Evy's first Christmas and Eli's first Santa Visit...

Obviously, with two kids at home and a normal busy life with everyday stuff, my blogs are delayed a little bit but I will catch up. :)  Tonight is the first night in my married life that Kevin has ever gone to bed and I have stayed up in the living room to have "me" time and all I could think about was catching up on stuff for my babies.  I finished my pregnancy picture week by week book, my pregnancy journal and now it's blog time.  With all that said... first up = CHRISTMAS!

This year we were super excited.  We knew that Eli was at the age (2) where he could understand somewhat to expect at Christmas this year.  He could get excited about Santa (Ho, Ho) as he called him and would love opening presents.  Kevin, me, Eli, Evy & Muffin all set off for the 12 hour trip on Friday, December 20th at 4 a.m.  I know it sounds crazy, but we thought the earlier the better because the babies would sleep and it would still be dark out AND since most kids were still in school we could beat travelers and rush hour traffic.  We made it home and the babies were wonderful.

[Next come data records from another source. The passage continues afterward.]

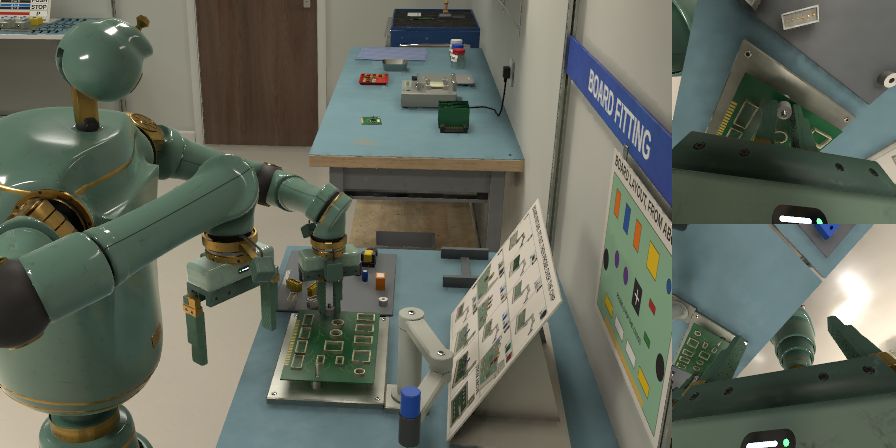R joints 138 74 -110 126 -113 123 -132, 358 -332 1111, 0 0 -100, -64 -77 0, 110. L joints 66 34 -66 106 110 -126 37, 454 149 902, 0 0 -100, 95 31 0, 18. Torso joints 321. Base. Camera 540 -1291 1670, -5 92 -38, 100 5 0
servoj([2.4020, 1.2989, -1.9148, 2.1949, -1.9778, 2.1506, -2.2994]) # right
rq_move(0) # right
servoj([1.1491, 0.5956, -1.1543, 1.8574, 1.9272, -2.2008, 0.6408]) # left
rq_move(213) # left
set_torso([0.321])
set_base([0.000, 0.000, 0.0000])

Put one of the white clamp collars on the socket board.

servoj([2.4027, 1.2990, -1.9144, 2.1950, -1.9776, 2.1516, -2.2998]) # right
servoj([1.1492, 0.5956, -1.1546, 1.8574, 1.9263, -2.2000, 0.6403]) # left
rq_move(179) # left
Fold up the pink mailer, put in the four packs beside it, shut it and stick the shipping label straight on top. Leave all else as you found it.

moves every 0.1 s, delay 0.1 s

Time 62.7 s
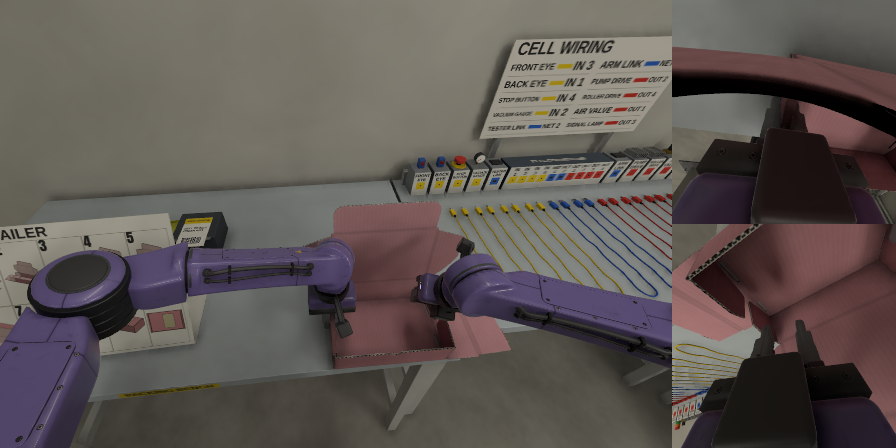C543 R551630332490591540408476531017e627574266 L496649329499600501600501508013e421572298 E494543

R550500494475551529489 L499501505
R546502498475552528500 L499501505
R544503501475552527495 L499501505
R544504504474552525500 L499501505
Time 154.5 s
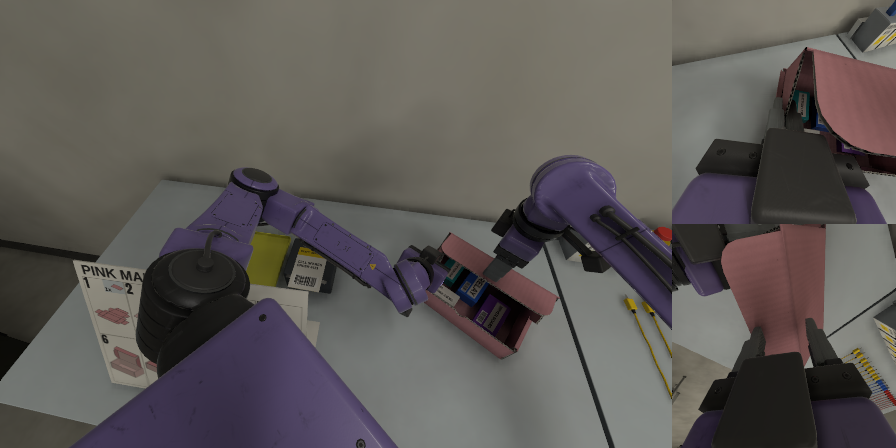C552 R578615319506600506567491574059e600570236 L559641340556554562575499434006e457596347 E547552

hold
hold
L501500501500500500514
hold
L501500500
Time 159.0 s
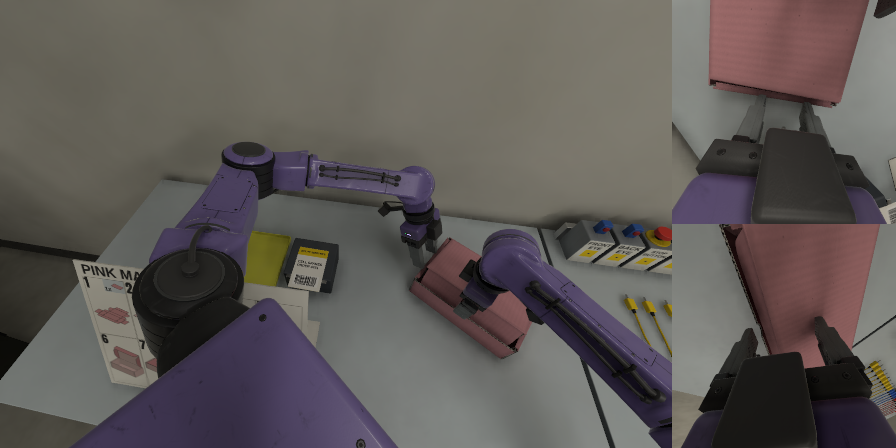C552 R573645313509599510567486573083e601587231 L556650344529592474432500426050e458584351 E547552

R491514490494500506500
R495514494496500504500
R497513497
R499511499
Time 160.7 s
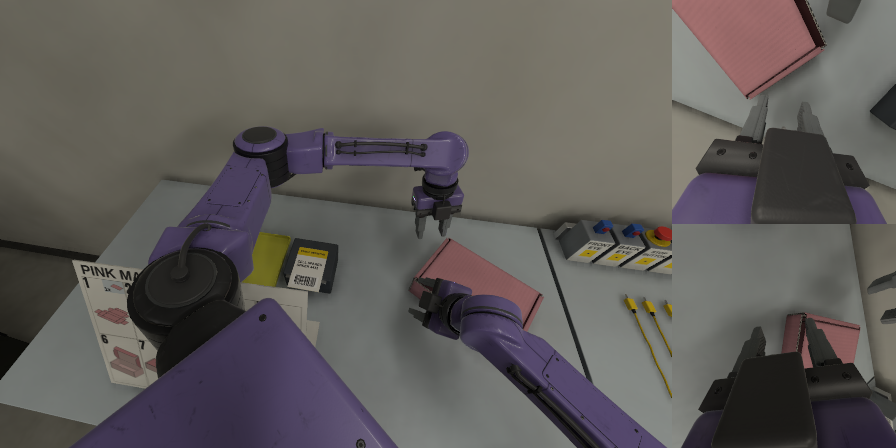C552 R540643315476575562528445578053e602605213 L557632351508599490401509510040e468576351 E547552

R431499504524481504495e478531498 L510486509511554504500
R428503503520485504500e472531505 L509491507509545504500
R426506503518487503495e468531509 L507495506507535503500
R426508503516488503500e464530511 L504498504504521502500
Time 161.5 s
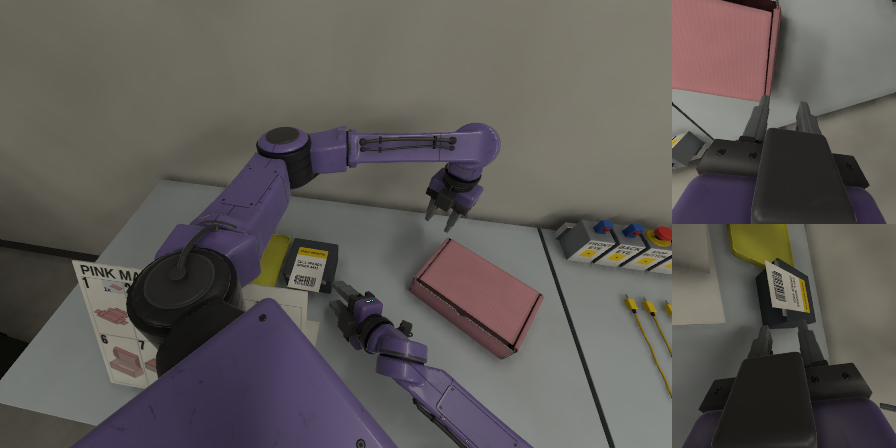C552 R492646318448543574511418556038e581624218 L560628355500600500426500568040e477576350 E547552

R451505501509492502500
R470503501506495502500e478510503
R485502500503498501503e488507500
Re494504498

While we were at my parents house, we had a family get together and celebrated Christmas together with my dad's side.  This year was so much fun with that side (not that it isn't normally...but you see I've been the baby on that side of the family for years and now me and Crystal have kids and so we got to watch our babies and it was chaos and FUN).  We also saw several other family members and friends at different times.  My family is always so sweet about coming to my mom and dad's house so we don't have to travel with the kids alot.  ALSO, let's not forget to mention that we were all packed for North Carolina weather...we got there and BAM it was in the 70s.  We were so sad!  We have that in Florida all of the time!  We wanted COLD! But, because of the beautiful weather, Papa got to ride Eli on the lawn mower (which may not sound like a big deal but he has been waiting 2 years to do this) and Evy was sweet as ever as she was passed around from arms to arms.  Our kids were spoiled with presents galore. Every one that Eli opened he responded with "WHOA!"...then the 2 year old came out in him as he would say, "MORE".